Сказав себе, что теперь — можно, я добыла из пояса и выбросила в окно использованный шприц и деревянный пенальчик — на погибель под автомобильными колесами. Порадовалась, представив себе то небольшое количество пыли и пара, в которые они превратятся всего через каких-то несколько десятков минут.

А через десяток минут я обеспокоилась видом машины дорожного милицейского патруля, обогнавшей меня на темном участке дороги и красиво поморгавшей на прощанье батареей разноцветных огней на крыше. В голову полезли дурные мысли о возможности остановки меня их коллегами для проверки документов и машины. А в машине — девица, и не простая, а дочь сиятельного начальника, в глубоком наркотическом опьянении. И не страшно ничего, кроме того, что при таком навороте невозможно скоро доехать до места жительства Владимира Степановича Шадова, с нетерпением ожидающего, в соответствии с моими инструкциями, изложенными ему сегодня по телефону с набережной, Татьяну Иванову с его чадом на руках. И так эти мысли меня допекли, что, согласившись пожертвовать временем, я свернула с магистрали и, плутая по спальным районам, добиралась до места неуклюжей черепахой. Какая уж при таких условиях может быть педаль газа! Но как ни осторожничала, а раза два Наташа у меня чуть не свалилась с сиденья на пол.

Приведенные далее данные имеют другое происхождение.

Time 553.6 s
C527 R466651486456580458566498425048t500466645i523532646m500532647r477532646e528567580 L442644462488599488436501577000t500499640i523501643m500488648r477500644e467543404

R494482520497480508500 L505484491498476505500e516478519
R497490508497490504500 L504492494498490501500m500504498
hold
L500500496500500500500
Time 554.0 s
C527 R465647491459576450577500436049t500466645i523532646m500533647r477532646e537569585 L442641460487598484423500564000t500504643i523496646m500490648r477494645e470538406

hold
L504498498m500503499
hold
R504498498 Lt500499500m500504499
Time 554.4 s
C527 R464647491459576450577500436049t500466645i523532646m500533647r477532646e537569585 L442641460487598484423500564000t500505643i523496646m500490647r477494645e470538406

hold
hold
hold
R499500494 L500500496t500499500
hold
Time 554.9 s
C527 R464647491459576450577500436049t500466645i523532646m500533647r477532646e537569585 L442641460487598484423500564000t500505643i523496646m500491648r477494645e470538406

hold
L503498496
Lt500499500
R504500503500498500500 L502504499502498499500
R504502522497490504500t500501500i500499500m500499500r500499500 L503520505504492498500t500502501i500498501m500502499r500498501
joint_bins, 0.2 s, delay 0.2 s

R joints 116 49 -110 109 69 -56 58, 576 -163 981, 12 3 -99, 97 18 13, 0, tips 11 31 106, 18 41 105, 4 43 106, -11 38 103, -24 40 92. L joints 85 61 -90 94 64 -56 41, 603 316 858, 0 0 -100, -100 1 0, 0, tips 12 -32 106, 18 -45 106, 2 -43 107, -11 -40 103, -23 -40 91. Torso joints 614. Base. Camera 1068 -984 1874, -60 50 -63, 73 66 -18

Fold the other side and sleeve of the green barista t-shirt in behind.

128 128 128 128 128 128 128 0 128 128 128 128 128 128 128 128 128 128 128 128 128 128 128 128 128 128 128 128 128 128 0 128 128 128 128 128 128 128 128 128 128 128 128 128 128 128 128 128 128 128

По всему по этому к дому Шадова я подъехала значительно позже запланированного времени. Машина Бориса была, конечно, здесь, стояла на дорожке так неудачно, что я едва сумела протиснуться мимо. Признаться, во мне теплилась глупая надежда, что они уехали куда-нибудь еще и выгрузка Натальи и транспортировка ее в отцовские хоромы пройдет без лишних хлопот и огорчений.

Впрочем, огорчений не предвиделось или ожидалось гротескно много, потому что все трое — Шадов и Синицыны встречали нас на улице, у подъезда. Впору было на сигнал нажать, подъезжая, для вящей торжественности, и долго не отпускать его. Принимая во внимание позднее время, я отказалась от этой затеи.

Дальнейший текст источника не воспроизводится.